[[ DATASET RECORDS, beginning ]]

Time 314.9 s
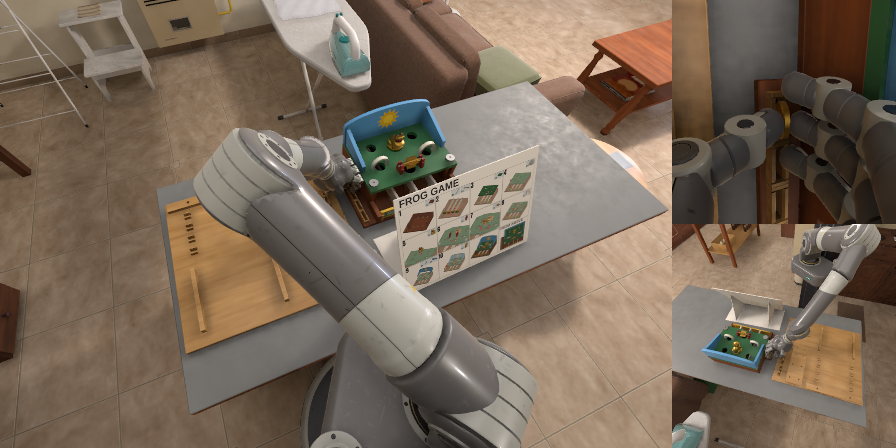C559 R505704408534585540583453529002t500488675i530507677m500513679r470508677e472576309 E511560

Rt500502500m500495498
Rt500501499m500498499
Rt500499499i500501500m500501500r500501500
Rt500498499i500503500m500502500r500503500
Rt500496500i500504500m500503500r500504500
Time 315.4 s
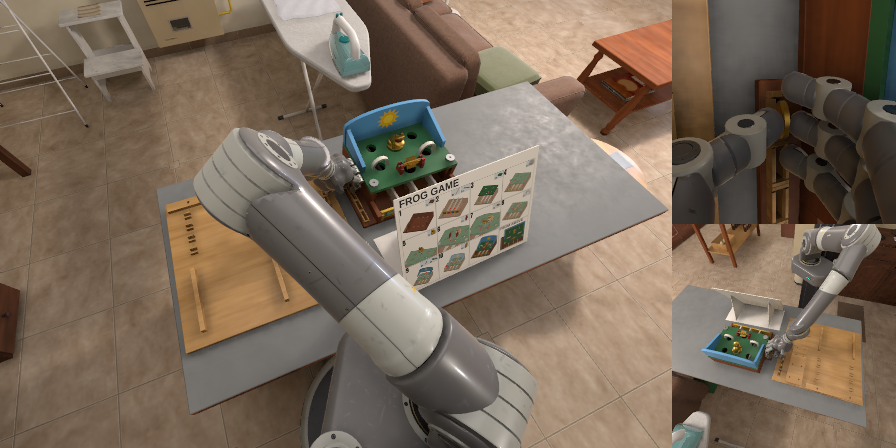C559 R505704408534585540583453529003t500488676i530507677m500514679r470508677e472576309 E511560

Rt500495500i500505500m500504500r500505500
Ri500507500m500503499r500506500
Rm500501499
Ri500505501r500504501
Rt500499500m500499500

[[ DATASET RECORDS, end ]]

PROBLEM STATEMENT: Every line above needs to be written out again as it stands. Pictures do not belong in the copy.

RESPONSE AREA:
Time 314.9 s
C559 R505704408534585540583453529002t500488675i530507677m500513679r470508677e472576309 E511560

Rt500502500m500495498
Rt500501499m500498499
Rt500499499i500501500m500501500r500501500
Rt500498499i500503500m500502500r500503500
Rt500496500i500504500m500503500r500504500
Time 315.4 s
C559 R505704408534585540583453529003t500488676i530507677m500514679r470508677e472576309 E511560

Rt500495500i500505500m500504500r500505500
Ri500507500m500503499r500506500
Rm500501499
Ri500505501r500504501
Rt500499500m500499500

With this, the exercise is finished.